Unlike other copy operations, VK_PIPELINE_STAGE_TRANSFER_BIT does not work for acceleration structure copies.

Use of VK_PIPELINE_STAGE_2_ACCELERATION_STRUCTURE_COPY_BIT_KHR/ VK_ACCESS_2_SHADER_BINDING_TABLE_READ_BIT_KHR requires VK_KHR_ray_tracing_maintenance1.

Use of VK_PIPELINE_STAGE_2_MICROMAP_BUILD_BIT_EXT/ VK_ACCESS_2_MICROMAP_WRITE_BIT_EXT/VK_ACCESS_2_MICROMAP_READ_BIT_EXT requires VK_EXT_opacity_micromap.

Ray Tracing Best Practices

Minimize the Number of Concurrently Active Ray Query Objects

Ray query objects may be expensive in terms of thread private storage, so for performance, it’s best to use as few as possible. In most cases it should be possible to use a single ray query object even if tracing multiple rays since a terminated ray that’s issuing a new ray can use the same object. Multiple ray queries in the same shader should only be needed when multiple traversals need to be active concurrently, and shaders should be designed to minimize the number of active traversals.

Minimize the Size of Ray Payloads, Hit Attributes and Callable Data

The ray tracing shader stages can communicate parameters and results using ray payload structures between all traversal stages, hit attribute structures from the traversal control shaders, and callable data structures for callable shaders.

All three of these structures consume driver-managed memory, the total quantity of which may scale based on the size of the structures themselves, the number of concurrently active rays, and additional factors such as levels of recursion.

Shaders should aim to keep the size of these structures low.

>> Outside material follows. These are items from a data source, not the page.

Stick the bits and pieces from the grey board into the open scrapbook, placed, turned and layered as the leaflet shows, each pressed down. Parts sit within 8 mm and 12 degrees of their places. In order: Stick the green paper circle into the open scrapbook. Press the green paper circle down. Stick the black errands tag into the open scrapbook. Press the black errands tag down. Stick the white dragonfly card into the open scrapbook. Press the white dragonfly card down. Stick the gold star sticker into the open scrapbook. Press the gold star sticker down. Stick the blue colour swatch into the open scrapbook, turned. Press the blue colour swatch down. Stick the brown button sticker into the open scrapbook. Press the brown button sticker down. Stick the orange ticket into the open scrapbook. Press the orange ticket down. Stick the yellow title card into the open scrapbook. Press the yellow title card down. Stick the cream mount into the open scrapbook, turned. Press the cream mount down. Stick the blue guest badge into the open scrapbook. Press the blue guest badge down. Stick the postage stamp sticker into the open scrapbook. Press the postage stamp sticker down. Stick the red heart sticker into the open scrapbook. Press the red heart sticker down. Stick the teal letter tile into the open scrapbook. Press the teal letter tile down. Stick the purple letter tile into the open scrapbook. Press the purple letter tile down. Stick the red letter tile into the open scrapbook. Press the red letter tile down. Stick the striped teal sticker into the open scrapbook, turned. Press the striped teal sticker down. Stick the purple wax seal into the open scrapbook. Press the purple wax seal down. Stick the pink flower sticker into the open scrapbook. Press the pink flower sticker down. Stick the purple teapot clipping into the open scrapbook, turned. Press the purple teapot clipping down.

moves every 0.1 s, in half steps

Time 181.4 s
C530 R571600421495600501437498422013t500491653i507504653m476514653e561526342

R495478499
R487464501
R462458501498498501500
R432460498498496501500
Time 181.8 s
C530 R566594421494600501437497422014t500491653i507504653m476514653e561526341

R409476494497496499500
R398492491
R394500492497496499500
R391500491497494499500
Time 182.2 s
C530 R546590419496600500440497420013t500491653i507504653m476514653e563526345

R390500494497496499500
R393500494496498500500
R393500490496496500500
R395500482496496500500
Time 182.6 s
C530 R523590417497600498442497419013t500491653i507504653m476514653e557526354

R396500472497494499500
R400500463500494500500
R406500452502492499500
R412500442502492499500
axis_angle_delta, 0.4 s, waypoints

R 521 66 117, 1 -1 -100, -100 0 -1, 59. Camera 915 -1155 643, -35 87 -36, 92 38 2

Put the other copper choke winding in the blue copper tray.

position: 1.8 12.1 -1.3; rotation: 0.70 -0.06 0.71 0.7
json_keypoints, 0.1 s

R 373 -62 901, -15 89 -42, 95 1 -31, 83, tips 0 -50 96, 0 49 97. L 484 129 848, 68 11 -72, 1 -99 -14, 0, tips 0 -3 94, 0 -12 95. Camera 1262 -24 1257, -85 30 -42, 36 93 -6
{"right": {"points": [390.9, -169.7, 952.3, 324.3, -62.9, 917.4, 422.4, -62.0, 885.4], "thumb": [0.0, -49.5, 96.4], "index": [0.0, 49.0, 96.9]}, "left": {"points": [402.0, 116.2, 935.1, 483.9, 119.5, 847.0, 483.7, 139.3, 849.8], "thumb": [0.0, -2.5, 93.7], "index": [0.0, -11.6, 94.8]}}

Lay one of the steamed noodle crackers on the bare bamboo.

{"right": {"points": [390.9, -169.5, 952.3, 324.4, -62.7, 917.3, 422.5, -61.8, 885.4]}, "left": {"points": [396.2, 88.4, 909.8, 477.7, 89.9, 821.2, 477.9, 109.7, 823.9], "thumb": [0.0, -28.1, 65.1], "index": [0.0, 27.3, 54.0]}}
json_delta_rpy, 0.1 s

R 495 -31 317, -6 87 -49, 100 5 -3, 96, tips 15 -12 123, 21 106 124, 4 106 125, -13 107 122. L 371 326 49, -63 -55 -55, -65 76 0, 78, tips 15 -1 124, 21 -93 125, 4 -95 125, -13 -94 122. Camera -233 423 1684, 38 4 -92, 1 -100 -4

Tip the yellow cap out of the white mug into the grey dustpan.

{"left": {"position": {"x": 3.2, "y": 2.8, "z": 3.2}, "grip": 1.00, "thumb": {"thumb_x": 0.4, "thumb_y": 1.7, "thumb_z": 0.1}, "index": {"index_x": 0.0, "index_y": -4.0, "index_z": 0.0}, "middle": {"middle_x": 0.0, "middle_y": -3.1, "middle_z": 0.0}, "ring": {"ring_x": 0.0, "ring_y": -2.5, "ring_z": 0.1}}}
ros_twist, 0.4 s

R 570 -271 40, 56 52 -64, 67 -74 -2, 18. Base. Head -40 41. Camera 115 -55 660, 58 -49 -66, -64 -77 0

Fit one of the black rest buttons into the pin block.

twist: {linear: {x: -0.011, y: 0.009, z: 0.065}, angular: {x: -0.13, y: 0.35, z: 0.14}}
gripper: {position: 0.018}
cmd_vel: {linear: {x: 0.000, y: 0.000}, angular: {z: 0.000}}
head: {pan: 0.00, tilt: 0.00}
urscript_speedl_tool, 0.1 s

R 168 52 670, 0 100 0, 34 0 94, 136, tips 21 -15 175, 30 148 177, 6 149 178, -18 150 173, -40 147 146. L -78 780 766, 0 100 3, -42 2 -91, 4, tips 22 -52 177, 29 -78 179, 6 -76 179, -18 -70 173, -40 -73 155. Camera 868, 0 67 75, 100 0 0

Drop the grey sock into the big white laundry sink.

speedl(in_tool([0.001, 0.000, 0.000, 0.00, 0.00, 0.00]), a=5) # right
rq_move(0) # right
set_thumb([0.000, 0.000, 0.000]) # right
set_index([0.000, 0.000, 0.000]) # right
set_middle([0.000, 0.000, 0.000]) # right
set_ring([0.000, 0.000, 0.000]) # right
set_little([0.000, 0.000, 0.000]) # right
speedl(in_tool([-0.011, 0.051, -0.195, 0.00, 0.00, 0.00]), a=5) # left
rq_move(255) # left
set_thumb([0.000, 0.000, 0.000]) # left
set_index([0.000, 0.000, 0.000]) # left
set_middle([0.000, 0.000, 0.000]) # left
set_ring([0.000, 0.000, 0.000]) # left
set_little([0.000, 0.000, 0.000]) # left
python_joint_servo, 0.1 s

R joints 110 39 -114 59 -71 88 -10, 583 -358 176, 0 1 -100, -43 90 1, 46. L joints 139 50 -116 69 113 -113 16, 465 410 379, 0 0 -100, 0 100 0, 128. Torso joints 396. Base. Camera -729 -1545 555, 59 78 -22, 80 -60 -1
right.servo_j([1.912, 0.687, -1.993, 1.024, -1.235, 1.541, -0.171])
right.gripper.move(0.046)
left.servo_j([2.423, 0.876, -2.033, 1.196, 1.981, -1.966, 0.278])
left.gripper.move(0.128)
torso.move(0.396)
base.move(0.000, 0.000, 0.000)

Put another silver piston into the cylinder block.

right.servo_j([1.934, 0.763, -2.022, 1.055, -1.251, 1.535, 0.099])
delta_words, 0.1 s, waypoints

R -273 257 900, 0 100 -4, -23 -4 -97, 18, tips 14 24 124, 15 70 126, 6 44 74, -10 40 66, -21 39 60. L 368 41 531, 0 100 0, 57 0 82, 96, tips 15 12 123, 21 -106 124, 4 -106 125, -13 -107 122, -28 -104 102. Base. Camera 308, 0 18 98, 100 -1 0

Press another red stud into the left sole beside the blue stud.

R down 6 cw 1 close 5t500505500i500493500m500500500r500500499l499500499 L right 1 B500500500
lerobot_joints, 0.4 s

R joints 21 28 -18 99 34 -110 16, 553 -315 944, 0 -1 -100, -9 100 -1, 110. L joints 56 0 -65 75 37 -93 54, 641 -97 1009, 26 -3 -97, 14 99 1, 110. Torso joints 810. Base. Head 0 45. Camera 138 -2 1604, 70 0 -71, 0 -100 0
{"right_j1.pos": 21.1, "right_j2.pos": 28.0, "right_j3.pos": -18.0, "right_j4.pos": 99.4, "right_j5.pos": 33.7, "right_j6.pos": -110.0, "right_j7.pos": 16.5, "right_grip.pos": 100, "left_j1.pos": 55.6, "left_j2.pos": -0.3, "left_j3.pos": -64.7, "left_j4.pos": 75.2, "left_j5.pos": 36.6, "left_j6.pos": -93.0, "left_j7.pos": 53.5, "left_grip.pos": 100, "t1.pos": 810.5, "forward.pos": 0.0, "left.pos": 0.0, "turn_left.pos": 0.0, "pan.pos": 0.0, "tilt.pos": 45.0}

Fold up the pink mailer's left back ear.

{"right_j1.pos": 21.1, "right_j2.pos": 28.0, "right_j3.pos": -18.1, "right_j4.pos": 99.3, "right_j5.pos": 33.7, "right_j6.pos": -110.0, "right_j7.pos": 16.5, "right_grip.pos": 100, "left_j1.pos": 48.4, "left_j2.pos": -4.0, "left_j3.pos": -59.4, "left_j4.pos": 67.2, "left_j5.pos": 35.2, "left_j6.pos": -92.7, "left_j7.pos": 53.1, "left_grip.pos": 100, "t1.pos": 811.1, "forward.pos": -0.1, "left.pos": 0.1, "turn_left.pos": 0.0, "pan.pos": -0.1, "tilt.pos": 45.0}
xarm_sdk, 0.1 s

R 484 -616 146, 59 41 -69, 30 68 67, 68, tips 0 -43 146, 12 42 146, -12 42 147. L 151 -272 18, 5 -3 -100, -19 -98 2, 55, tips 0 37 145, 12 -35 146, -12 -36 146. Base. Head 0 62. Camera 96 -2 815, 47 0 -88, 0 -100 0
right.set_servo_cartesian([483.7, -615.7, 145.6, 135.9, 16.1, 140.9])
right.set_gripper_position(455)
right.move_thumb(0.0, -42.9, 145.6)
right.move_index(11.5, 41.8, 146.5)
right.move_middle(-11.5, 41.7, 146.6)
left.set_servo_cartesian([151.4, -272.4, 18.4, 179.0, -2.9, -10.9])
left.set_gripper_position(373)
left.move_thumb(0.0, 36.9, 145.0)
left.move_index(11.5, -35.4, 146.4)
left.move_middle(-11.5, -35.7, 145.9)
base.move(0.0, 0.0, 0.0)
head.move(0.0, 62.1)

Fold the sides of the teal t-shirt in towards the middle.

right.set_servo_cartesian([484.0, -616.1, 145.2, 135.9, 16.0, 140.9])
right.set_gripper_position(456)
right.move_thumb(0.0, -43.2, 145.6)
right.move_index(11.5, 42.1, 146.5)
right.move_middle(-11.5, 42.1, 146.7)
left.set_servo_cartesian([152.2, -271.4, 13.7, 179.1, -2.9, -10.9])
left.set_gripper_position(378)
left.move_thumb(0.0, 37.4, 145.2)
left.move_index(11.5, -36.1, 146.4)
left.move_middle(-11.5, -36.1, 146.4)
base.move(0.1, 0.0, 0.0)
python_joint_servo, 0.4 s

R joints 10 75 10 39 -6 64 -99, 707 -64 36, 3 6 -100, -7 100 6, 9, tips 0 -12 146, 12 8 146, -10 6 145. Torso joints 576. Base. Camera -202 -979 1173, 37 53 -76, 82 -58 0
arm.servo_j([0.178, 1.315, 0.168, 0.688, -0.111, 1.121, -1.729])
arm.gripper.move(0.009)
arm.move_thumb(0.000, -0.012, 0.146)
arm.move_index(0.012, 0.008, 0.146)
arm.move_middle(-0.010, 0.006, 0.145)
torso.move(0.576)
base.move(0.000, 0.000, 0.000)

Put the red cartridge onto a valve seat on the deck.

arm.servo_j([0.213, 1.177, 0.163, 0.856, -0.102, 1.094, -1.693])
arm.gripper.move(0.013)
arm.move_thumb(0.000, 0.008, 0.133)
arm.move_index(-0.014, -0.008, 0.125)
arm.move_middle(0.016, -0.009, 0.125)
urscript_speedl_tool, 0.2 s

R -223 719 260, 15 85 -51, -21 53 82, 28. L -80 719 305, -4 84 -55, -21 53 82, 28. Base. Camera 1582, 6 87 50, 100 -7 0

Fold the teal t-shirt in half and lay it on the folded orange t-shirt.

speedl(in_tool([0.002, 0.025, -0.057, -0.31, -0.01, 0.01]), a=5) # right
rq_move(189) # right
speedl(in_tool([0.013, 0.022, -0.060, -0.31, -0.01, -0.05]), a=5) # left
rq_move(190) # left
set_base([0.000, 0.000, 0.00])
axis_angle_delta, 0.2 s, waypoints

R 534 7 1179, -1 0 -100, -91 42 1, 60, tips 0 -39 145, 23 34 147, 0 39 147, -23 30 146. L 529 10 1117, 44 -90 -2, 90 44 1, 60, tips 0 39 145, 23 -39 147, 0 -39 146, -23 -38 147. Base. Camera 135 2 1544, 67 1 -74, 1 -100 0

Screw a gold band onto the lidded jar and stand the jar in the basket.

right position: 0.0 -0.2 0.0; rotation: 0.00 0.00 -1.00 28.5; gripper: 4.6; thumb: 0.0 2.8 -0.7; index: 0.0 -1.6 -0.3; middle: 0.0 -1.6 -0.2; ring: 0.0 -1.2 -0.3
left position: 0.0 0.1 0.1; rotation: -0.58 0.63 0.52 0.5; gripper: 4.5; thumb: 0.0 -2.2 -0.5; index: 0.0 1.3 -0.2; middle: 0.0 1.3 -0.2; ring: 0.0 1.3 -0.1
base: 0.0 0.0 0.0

Prefer Device-Local Memory

While acceleration structures can be built on any Vulkan memory heap, tracing rays on accelerations structures located in device-local memory should be expected to deliver the best performance, and should be preferred. The use of host-local memory (i.e. GPU accessible system memory) may be necessary in situations where applications are limited by the quantity of available device-local memory, but this is unlikely to deliver equivalent performance to tracing rays on device-local memory.